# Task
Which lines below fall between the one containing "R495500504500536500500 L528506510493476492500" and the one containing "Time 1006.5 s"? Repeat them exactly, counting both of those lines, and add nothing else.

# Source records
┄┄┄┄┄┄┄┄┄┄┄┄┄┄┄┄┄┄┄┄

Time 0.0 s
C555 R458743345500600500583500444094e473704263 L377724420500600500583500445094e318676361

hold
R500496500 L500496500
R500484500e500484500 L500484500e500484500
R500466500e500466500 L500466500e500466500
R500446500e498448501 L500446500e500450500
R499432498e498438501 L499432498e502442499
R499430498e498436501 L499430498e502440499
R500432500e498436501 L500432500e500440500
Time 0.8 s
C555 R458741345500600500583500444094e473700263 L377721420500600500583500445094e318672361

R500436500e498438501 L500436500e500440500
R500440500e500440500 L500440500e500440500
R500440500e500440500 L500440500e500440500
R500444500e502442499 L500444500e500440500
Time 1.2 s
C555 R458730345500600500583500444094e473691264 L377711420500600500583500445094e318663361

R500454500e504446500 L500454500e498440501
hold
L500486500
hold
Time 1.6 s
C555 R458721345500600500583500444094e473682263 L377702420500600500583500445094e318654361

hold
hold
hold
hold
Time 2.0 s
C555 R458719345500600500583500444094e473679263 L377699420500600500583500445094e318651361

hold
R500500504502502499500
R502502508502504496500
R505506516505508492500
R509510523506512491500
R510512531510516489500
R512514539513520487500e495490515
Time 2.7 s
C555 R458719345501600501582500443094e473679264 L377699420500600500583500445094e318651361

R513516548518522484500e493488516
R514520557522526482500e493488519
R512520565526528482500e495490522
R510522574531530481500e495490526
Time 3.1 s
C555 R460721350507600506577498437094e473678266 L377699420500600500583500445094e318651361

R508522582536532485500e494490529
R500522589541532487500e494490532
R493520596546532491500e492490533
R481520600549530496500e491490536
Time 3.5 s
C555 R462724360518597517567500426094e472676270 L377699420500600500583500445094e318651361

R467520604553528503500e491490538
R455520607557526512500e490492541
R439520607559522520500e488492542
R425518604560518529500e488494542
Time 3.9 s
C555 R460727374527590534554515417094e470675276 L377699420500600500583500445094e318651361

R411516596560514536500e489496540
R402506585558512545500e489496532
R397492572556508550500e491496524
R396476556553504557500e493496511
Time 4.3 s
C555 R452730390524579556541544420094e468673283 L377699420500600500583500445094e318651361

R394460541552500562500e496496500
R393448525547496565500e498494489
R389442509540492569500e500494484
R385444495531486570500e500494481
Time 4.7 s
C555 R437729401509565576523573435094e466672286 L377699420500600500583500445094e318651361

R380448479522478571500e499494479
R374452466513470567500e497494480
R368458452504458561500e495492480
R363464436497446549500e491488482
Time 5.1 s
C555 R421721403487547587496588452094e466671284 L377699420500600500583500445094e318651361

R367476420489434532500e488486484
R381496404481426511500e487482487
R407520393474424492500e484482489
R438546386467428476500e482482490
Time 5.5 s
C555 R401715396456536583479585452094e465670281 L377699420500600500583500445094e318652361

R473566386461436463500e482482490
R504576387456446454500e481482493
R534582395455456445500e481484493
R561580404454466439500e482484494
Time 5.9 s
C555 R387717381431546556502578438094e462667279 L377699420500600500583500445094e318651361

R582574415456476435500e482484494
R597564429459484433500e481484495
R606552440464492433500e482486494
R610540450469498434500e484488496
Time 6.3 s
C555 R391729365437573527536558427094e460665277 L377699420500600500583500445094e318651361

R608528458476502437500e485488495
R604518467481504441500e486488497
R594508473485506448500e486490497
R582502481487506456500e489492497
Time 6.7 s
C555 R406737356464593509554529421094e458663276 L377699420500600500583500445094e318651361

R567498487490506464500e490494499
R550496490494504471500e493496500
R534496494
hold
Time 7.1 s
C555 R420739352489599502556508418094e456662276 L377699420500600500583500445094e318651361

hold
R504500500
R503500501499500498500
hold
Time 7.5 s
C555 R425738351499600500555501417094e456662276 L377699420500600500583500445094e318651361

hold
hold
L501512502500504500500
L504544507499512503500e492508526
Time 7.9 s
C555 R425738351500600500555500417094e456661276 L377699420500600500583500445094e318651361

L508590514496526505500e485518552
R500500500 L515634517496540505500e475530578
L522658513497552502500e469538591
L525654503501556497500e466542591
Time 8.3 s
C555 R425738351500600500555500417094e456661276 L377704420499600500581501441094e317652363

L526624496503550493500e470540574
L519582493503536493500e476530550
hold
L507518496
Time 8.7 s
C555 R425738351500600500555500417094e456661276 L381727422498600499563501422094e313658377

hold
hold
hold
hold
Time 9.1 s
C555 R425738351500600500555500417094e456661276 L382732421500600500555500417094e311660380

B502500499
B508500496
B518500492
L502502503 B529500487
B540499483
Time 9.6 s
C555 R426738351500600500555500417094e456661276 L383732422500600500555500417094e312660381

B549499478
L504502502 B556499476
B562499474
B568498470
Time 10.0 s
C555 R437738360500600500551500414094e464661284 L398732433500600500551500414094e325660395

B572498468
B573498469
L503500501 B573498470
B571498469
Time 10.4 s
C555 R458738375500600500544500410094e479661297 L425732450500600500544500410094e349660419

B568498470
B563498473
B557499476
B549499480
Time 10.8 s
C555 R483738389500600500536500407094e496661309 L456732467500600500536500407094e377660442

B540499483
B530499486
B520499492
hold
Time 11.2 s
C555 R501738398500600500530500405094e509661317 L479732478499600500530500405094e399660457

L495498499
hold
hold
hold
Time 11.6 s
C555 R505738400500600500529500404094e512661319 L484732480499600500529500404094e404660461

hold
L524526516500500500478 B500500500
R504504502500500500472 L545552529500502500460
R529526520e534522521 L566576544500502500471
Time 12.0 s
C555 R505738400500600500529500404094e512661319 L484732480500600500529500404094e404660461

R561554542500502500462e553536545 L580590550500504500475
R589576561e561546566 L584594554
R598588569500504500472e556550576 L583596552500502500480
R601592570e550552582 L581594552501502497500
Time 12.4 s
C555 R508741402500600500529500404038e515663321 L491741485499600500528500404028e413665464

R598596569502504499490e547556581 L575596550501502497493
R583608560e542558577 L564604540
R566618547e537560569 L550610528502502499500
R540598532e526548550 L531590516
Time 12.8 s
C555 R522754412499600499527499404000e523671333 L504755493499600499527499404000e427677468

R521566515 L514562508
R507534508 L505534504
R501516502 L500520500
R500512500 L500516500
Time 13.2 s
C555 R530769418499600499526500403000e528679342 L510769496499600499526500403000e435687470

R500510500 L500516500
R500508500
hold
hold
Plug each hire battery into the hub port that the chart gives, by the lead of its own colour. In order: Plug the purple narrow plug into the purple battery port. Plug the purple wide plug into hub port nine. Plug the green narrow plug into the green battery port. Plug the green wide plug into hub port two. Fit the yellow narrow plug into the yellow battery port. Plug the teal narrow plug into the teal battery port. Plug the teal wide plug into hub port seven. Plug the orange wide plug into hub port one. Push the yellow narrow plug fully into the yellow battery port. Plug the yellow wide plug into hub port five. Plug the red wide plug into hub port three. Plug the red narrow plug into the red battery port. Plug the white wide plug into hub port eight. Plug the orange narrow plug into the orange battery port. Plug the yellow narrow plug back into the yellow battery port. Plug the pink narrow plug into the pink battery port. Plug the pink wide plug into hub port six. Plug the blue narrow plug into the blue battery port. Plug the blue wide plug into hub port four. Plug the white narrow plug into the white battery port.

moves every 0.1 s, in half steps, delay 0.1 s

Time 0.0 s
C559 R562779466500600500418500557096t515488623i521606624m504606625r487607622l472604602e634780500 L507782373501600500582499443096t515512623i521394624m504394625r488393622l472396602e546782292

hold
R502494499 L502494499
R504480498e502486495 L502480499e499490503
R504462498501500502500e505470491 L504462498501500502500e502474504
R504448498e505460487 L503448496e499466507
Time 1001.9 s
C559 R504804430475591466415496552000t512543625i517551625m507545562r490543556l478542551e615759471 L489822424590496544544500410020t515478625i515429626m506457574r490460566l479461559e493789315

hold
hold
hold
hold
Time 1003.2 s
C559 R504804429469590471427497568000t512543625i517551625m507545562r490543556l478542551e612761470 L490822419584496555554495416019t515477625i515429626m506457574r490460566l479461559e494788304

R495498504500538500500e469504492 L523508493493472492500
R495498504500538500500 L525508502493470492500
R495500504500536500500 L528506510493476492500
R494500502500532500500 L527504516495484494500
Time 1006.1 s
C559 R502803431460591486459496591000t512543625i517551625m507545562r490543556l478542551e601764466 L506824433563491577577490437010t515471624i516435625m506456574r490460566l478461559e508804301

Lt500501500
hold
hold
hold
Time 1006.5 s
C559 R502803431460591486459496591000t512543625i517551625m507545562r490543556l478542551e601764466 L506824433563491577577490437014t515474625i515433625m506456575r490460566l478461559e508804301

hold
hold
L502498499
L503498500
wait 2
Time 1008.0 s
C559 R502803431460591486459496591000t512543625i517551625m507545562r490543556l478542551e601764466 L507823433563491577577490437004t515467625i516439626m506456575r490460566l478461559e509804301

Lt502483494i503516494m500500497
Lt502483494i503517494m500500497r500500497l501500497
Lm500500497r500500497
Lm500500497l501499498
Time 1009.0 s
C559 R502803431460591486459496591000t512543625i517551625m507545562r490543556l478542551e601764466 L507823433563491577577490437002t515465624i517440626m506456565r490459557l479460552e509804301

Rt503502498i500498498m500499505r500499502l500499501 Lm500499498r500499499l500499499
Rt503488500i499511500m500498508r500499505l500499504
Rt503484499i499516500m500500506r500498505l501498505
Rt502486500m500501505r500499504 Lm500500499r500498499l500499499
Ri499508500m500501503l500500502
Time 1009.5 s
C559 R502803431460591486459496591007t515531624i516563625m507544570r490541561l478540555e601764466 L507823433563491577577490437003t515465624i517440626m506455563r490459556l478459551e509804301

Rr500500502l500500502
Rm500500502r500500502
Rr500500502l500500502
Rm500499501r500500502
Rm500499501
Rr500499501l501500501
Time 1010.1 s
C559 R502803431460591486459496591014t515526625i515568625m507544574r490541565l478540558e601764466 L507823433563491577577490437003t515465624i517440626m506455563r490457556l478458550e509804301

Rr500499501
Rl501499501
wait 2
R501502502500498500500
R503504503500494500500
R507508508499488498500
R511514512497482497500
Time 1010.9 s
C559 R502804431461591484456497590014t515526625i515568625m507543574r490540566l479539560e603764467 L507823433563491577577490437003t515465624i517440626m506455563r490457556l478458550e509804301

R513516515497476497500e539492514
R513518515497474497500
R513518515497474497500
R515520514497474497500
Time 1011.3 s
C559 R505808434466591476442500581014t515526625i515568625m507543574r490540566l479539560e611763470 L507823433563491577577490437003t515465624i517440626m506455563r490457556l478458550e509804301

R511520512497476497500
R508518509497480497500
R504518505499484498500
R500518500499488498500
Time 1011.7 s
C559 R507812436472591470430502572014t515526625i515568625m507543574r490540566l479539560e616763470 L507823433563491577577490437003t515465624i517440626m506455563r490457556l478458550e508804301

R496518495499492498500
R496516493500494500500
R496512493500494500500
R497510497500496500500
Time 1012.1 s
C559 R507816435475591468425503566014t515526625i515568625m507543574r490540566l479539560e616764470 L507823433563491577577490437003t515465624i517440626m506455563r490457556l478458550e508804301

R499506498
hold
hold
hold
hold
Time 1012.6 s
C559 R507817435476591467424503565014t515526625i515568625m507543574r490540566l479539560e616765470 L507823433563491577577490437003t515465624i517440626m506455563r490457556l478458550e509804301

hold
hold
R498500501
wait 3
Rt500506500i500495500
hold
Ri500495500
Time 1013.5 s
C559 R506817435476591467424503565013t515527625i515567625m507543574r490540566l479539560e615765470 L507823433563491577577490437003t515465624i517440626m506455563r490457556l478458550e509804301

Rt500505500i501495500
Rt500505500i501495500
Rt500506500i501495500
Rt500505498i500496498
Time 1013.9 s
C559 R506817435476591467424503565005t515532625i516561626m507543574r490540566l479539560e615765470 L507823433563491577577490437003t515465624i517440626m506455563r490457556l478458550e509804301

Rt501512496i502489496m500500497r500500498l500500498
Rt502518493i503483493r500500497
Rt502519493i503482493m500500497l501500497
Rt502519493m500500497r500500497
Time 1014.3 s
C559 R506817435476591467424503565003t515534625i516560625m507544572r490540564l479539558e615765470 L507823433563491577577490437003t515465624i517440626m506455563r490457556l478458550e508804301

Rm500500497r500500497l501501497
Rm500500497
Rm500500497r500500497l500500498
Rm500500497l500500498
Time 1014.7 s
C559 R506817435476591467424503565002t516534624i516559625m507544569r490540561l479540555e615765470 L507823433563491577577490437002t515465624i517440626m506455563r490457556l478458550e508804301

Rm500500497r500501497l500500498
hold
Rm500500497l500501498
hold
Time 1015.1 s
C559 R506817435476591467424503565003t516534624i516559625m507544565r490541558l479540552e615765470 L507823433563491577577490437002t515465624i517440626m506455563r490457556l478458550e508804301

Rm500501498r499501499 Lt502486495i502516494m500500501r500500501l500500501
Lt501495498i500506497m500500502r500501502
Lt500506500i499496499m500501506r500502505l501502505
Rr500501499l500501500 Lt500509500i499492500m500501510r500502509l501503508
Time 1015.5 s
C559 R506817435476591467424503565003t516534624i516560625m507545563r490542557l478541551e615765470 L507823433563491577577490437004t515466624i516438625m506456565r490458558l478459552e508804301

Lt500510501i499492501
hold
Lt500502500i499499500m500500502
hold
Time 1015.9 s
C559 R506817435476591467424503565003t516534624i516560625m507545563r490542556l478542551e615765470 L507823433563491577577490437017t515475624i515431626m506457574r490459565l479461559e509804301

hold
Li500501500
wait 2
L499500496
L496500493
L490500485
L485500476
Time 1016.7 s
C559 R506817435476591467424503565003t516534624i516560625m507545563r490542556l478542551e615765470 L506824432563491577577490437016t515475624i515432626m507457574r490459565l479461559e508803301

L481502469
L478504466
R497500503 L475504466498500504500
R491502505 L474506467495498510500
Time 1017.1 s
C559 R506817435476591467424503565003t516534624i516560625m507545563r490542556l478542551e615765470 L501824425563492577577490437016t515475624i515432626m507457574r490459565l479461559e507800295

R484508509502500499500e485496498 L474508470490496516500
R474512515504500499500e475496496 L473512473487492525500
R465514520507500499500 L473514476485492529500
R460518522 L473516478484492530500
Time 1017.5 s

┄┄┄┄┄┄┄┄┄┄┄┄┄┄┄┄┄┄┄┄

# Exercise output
R495500504500536500500 L528506510493476492500
R494500502500532500500 L527504516495484494500
Time 1006.1 s
C559 R502803431460591486459496591000t512543625i517551625m507545562r490543556l478542551e601764466 L506824433563491577577490437010t515471624i516435625m506456574r490460566l478461559e508804301

Lt500501500
hold
hold
hold
Time 1006.5 s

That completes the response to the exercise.